Cannot move out of captured outer variable in an `FnMut` closure

Hello all, new to rust and encountering the error cannot move out of captured outer variable in an FnMut closure with the following program

I know that it's img that causes this and I've tried using, inside the map, let img = &mut img; however that gives a different error of cannot infer an appropriate lifetime for borrow expression due to conflicting requirements

I was hoping someone could help me solve this as I'm new to rust and can't quite figure it out.

Thanks in advance!

Hi,

As img needs to be mutably shared among threads, it needs to be protected by mutex. But we cannot share a mutex among threads, so the mutex needs to be ARCed, the same way you're handling rx.

    let cpus = num_cpus::get();
    let (tx, rx) = channel();
    let rx = Arc::new(Mutex::new(rx));
    let img_buffer: image::GrayImage = image::ImageBuffer::new(WIDTH, HEIGHT); //
    let img_arc = Arc::new(Mutex::new(img_buffer));  // 
    let thread_handles = (0..cpus)
        .map(|_| {
            let rx = rx.clone();
            let img_arc_clone = img_arc.clone();

            thread::spawn(move || loop {
                let val = rx.lock().unwrap().recv();
                let mut img = img_arc_clone.lock().unwrap(); //
                match val {
                    Err(_) => break,
                    Ok(x) => {
                        for y in 0..HEIGHT {
                            img.put_pixel(x, y, image::Luma([generate_pixel(x, y) as u8]));
                        }
                    },
                };
            })

        })
        .collect::<Vec<_>>();

    for x in 0..WIDTH {
        let _ = tx.send(x);
    }
    drop(tx);

    for h in thread_handles {
        let _ = h.join();
    }

This can mitigate the error, though i don't know if this is the best solution. https://github.com/rust-lang/rust/issues/31752 shows (as you also mentioned) that a mutable ref can be used as well, but, then i don't know how to solve the lifetime issue.
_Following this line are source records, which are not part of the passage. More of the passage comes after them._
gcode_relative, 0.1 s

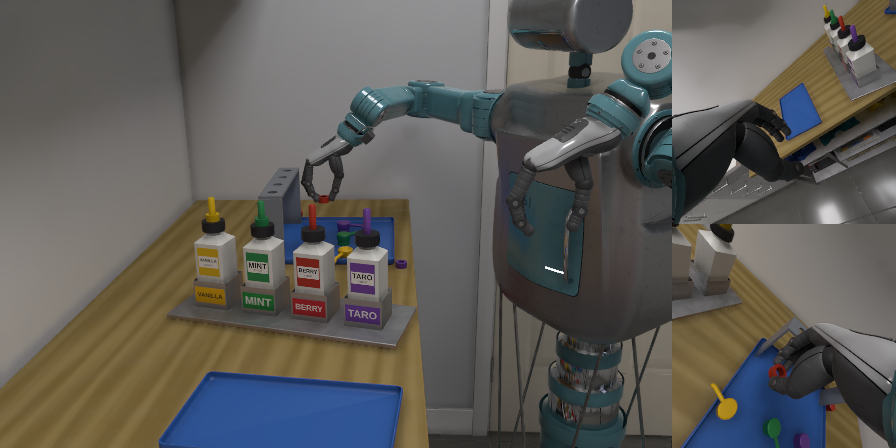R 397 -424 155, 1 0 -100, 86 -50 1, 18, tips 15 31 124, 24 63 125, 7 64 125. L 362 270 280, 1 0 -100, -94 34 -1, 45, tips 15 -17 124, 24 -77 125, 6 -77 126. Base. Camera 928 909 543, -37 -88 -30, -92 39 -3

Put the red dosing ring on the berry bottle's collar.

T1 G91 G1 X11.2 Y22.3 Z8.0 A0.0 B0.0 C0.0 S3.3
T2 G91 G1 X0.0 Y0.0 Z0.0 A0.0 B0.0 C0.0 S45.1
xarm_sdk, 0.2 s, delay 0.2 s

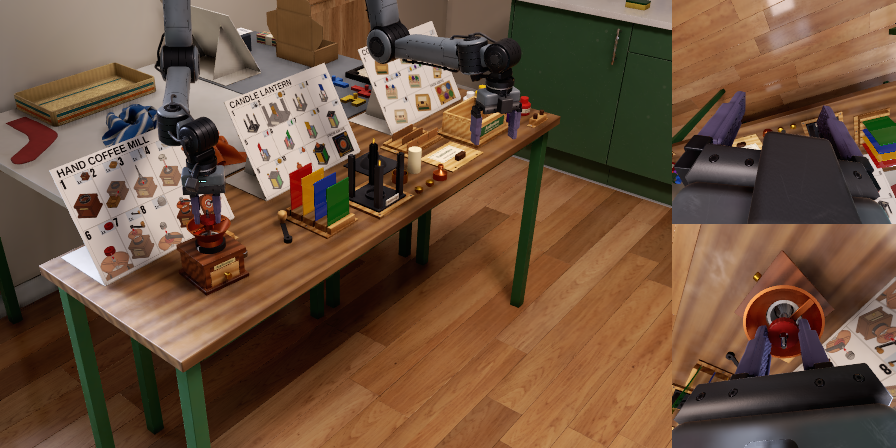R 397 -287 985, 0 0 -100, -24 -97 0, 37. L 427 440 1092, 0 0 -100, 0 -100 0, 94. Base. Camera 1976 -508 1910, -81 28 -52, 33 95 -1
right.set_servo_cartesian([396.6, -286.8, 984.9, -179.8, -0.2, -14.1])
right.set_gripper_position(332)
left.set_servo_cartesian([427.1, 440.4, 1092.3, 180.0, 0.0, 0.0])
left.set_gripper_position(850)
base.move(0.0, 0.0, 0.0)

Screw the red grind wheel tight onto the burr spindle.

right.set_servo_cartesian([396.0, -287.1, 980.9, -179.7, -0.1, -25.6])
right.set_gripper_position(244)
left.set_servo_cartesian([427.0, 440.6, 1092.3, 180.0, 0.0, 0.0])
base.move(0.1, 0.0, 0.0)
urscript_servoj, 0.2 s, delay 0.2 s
Drawback of this method is that we're now using 2 mutexes.

On the other hand (CMIIW), i doubt if this correctly parallelizes the computation, as at any point, 1 column will be rendered because at any time only 1 thread will be able to read from the rx. So, if we're on 4 core machine, there will be 5 threads (4 doing computation on image and 1 main thread), out of which, at any given time, 2 will be active, 1 main and 1 renderer.

And, computation pattern looks like spmc (Single Producer Multiple Consumers). spmc - Rust

PS: This is my second month in rust. Enjoying it very much, though, it can be very hard at times :slight_smile:

As @lafolle pointed out, your code uses shared mutable state, in the form of the "img" shared variable. Rust is not a big fan of this, in no small part due to the thread-safety implications: in the presence of shared mutability how does one ensure that two threads will never be writing to the same data at the same time?

Throwing a mutex into the mix would make the compiler happy, but at a stringent performance cost: your threads would now need to synchronize and fight for the lock, which is unnecessary here because the parts of the image which each thread is accessing are independent.


The idiomatic way to do what you have in mind in Rust is the following:

  • Split your image into a number of non-overlapping (mutable) chunks
  • Send the chunks to your threads
  • Fill the chunks independently
  • Join the threads

Sadly, the Image crate which you are using does not provide a lot of support for the first part (splitting the image). So you will need to approach it in one of the following ways:

  • Write the image-splitting operations that you need yourself (this may involve unsafe code, in which case caution must be exercised), and if you have some extra time submit them as a patch to the image crate in order to receive eternal community gratitude.
  • Treat the image as a 1D slice of subpixels (which, in the case of your grayscale image, are equivalent to pixels), and split that slice however you like. The image crate provides native support for this, but you will then need to map between 2D pixel coordinates and 1D pixel indices via the idx = y * width + x formula yourself.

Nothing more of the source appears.